Notice that he doesn’t mention small habitable exoplanets. That’s because no one really believes that Subaru’s extreme adaptive optics suite will ever see an Earth-size, rocky planet in reflected light. That’s beyond the power of even the 10-meter Keck telescope. But it may just be possible for another observatory currently under development. When the Thirty Meter Telescope (TMT) achieves first light sometime in the late 2020s it will produce images more than 12 times sharper than those from the Hubble Space Telescope. With that kind of power, astronomers will be able to study the supermassive black hole at the center of the Milky Way, the formation of distant galaxies, and—with the help of sensitive detectors such as MKIDs—Earth-like exoplanets.
Christophe Dumas, the head of operations at TMT, knows that this next generation of telescopes will need a new, more powerful quiver of instruments. That’s why Subaru’s open-system strategy is so important, he says.
With prototype instruments, like MEC, you need to do all sorts of experiments and bench-testing at the smaller, 8- to 10-meter-class telescopes “so that you understand what the challenges are and how to overcome them,” he says. “You have to do that to make your instrument better so you can be very efficient when you move it to a 30-meter-class telescope.”
Astronomer Doug Simons, the executive director of the Canada-France-Hawaii Telescope, Subaru’s neighbor on Mauna Kea, foresees a time when MKIDs could replace many astronomical instruments, including CCDs and spectrographs.
“With a very small package, they’re starting to push into a realm where they’re able to measure all the properties of every single photon,” he says. “That has nothing to do with the telescope.

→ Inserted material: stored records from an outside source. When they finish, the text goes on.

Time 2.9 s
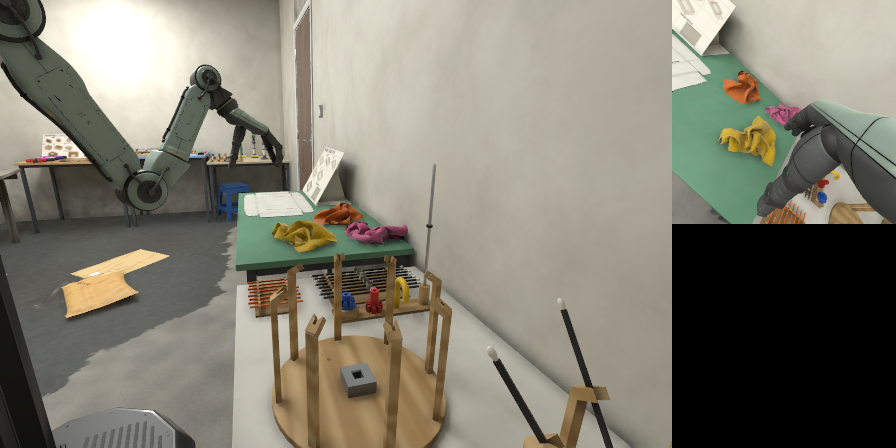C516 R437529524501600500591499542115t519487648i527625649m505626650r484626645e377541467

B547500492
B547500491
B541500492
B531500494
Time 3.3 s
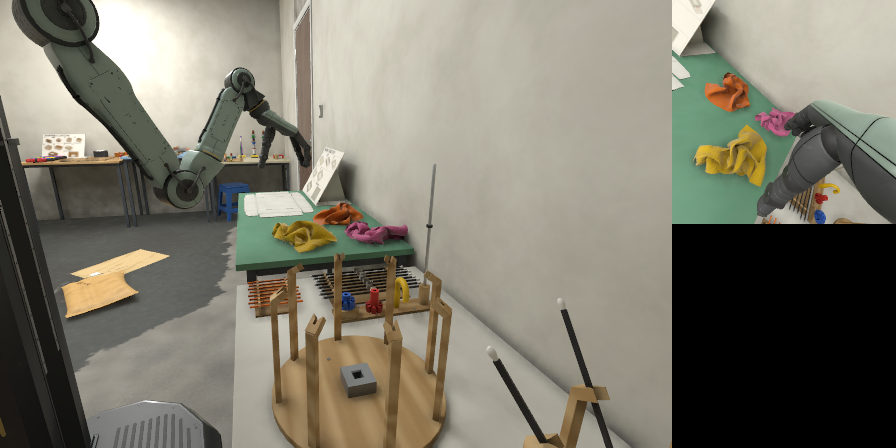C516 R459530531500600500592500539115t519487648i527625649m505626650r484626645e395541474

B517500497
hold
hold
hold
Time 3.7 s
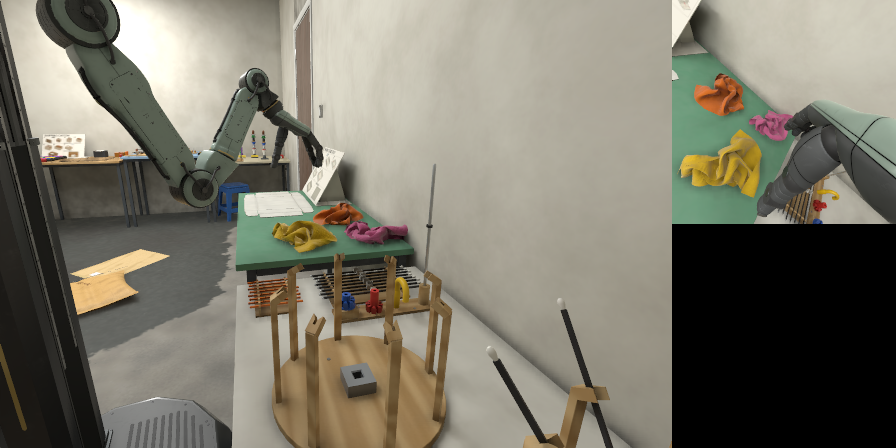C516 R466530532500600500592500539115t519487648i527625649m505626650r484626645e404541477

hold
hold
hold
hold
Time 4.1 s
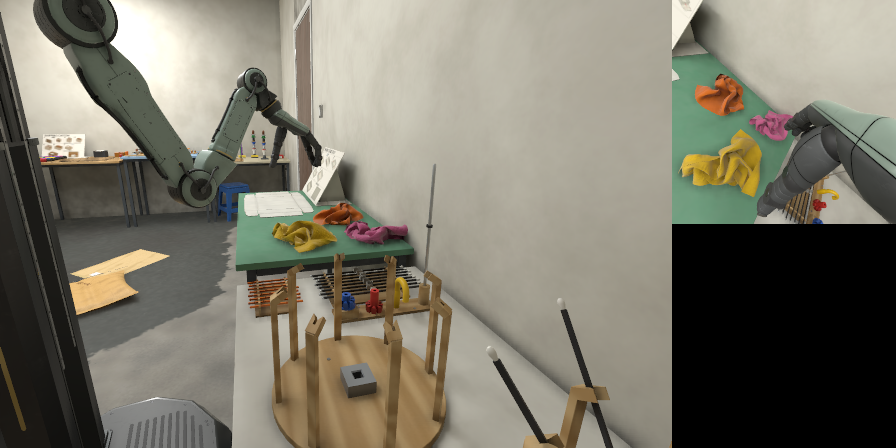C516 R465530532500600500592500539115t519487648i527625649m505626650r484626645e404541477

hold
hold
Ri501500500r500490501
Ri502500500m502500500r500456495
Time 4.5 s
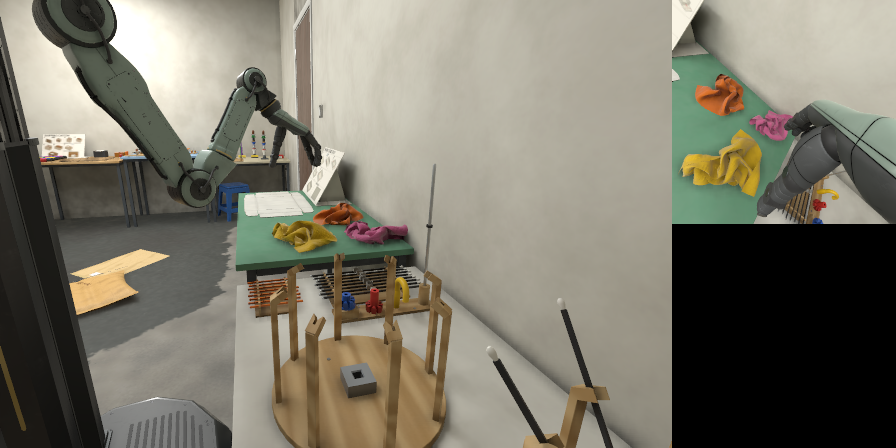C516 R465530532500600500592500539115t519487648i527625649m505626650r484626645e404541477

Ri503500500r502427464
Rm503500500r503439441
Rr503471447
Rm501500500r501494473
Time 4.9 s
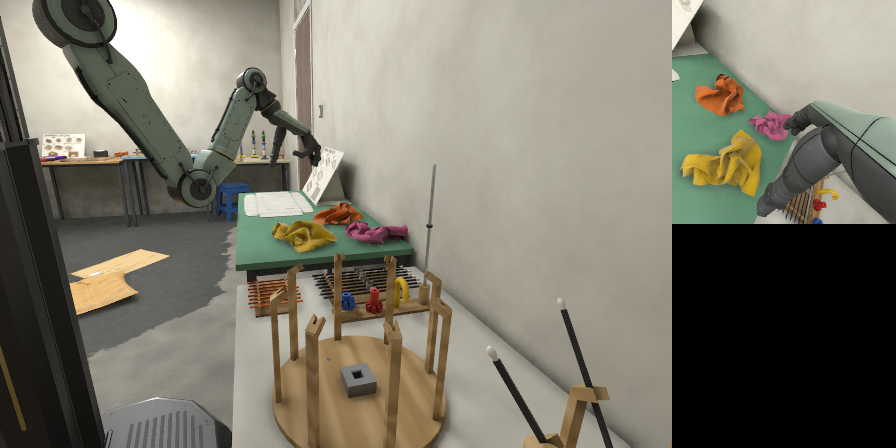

It’s all solid-state physics and modern-age electronics. I’m an instrumentalist by trade.... In a sense, we may have ‘solved’ instrumentation. And I don’t think that’s an overstatement, because there’s only a finite amount of information in each photon. So, if you’ve measured everything about that photon, I don’t know what more you do with it.”
Meanwhile, Mazin’s team continues to demonstrate that there are always opportunities for new applications. With an MKID, Mazin says, each photon gets time-tagged to about two millionths of a second so that it’s possible to know the precise moment it hits the array as measured against Coordinated Universal Time. (UTC is kept by atomic clocks in combination with measurements of the Earth’s rotation.) “The time tags open up a whole new domain of techniques,” Mazin says. His team recently submitted a paper on using photon arrival times to differentiate between photons that come from a star and those that come from its orbiting exoplanets—a method that can improve the MEC’s contrast even further.
For now, Mazin says, his lab has a monopoly on MKID research, because other scientists have been slow in embracing the new technology. That’s changing though, he says, pointing out that there are “now four groups in Europe who are making real, significant efforts in MKIDs, and I think eventually they’ll start fielding instruments.” Looking ahead, Mazin says, “MKIDs will have an increasingly large role to play in astronomic instrumentation in the next decade.” That’s when the true test will come: when humanity might finally glimpse another Earth circling a distant star.